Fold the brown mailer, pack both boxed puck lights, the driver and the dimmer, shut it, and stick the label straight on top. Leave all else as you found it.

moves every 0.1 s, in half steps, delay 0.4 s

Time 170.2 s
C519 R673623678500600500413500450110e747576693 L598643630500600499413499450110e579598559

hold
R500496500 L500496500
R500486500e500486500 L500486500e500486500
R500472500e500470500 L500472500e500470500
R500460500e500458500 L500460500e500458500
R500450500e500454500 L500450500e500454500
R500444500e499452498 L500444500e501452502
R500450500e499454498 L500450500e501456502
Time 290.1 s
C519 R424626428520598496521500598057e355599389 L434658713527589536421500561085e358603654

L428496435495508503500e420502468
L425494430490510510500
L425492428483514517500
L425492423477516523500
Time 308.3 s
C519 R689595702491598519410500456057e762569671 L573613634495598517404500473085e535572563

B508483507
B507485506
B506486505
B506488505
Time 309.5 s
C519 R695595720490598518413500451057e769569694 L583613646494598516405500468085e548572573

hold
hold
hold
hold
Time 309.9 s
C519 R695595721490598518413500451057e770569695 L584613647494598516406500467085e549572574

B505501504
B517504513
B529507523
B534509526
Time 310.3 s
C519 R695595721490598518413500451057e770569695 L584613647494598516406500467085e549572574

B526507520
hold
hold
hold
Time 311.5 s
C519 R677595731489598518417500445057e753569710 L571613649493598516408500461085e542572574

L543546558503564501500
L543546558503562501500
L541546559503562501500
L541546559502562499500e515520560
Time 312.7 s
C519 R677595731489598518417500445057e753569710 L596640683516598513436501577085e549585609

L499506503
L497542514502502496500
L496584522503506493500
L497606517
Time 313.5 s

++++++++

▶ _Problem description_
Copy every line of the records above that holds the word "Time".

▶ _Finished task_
Time 170.2 s
Time 290.1 s
Time 308.3 s
Time 309.5 s
Time 309.9 s
Time 310.3 s
Time 311.5 s
Time 312.7 s
Time 313.5 s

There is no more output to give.